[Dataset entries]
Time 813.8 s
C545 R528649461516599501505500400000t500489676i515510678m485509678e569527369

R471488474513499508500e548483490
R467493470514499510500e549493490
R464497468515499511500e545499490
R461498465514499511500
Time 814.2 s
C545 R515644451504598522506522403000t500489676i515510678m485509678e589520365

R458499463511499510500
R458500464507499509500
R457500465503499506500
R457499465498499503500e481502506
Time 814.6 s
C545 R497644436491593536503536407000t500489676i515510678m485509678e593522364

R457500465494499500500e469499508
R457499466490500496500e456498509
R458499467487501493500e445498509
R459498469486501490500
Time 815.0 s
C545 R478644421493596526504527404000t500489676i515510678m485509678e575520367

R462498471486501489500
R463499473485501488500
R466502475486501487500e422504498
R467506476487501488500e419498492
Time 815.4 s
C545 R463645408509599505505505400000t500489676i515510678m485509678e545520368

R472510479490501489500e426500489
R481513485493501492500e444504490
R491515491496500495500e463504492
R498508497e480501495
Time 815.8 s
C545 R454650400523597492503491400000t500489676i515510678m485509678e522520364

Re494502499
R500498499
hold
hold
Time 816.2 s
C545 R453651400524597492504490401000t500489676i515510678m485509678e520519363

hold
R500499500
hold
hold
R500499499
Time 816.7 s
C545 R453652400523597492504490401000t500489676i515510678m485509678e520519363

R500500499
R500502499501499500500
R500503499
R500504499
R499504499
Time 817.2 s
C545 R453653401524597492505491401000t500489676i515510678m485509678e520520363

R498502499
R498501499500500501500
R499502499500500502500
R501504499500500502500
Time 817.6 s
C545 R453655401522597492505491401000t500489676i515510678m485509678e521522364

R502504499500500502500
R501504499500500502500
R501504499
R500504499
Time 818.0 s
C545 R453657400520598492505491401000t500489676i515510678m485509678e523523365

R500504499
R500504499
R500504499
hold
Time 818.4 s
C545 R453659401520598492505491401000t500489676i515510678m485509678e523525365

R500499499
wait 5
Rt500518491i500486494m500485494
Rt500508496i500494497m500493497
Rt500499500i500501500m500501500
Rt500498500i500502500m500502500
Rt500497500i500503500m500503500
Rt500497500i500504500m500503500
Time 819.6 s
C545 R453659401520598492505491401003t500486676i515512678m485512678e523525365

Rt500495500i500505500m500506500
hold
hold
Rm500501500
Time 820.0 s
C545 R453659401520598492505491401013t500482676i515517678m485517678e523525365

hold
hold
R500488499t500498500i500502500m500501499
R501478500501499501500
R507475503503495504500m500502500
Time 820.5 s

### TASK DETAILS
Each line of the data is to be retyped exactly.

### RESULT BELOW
Time 813.8 s
C545 R528649461516599501505500400000t500489676i515510678m485509678e569527369

R471488474513499508500e548483490
R467493470514499510500e549493490
R464497468515499511500e545499490
R461498465514499511500
Time 814.2 s
C545 R515644451504598522506522403000t500489676i515510678m485509678e589520365

R458499463511499510500
R458500464507499509500
R457500465503499506500
R457499465498499503500e481502506
Time 814.6 s
C545 R497644436491593536503536407000t500489676i515510678m485509678e593522364

R457500465494499500500e469499508
R457499466490500496500e456498509
R458499467487501493500e445498509
R459498469486501490500
Time 815.0 s
C545 R478644421493596526504527404000t500489676i515510678m485509678e575520367

R462498471486501489500
R463499473485501488500
R466502475486501487500e422504498
R467506476487501488500e419498492
Time 815.4 s
C545 R463645408509599505505505400000t500489676i515510678m485509678e545520368

R472510479490501489500e426500489
R481513485493501492500e444504490
R491515491496500495500e463504492
R498508497e480501495
Time 815.8 s
C545 R454650400523597492503491400000t500489676i515510678m485509678e522520364

Re494502499
R500498499
hold
hold
Time 816.2 s
C545 R453651400524597492504490401000t500489676i515510678m485509678e520519363

hold
R500499500
hold
hold
R500499499
Time 816.7 s
C545 R453652400523597492504490401000t500489676i515510678m485509678e520519363

R500500499
R500502499501499500500
R500503499
R500504499
R499504499
Time 817.2 s
C545 R453653401524597492505491401000t500489676i515510678m485509678e520520363

R498502499
R498501499500500501500
R499502499500500502500
R501504499500500502500
Time 817.6 s
C545 R453655401522597492505491401000t500489676i515510678m485509678e521522364

R502504499500500502500
R501504499500500502500
R501504499
R500504499
Time 818.0 s
C545 R453657400520598492505491401000t500489676i515510678m485509678e523523365

R500504499
R500504499
R500504499
hold
Time 818.4 s
C545 R453659401520598492505491401000t500489676i515510678m485509678e523525365

R500499499
wait 5
Rt500518491i500486494m500485494
Rt500508496i500494497m500493497
Rt500499500i500501500m500501500
Rt500498500i500502500m500502500
Rt500497500i500503500m500503500
Rt500497500i500504500m500503500
Time 819.6 s
C545 R453659401520598492505491401003t500486676i515512678m485512678e523525365

Rt500495500i500505500m500506500
hold
hold
Rm500501500
Time 820.0 s
C545 R453659401520598492505491401013t500482676i515517678m485517678e523525365

hold
hold
R500488499t500498500i500502500m500501499
R501478500501499501500
R507475503503495504500m500502500
Time 820.5 s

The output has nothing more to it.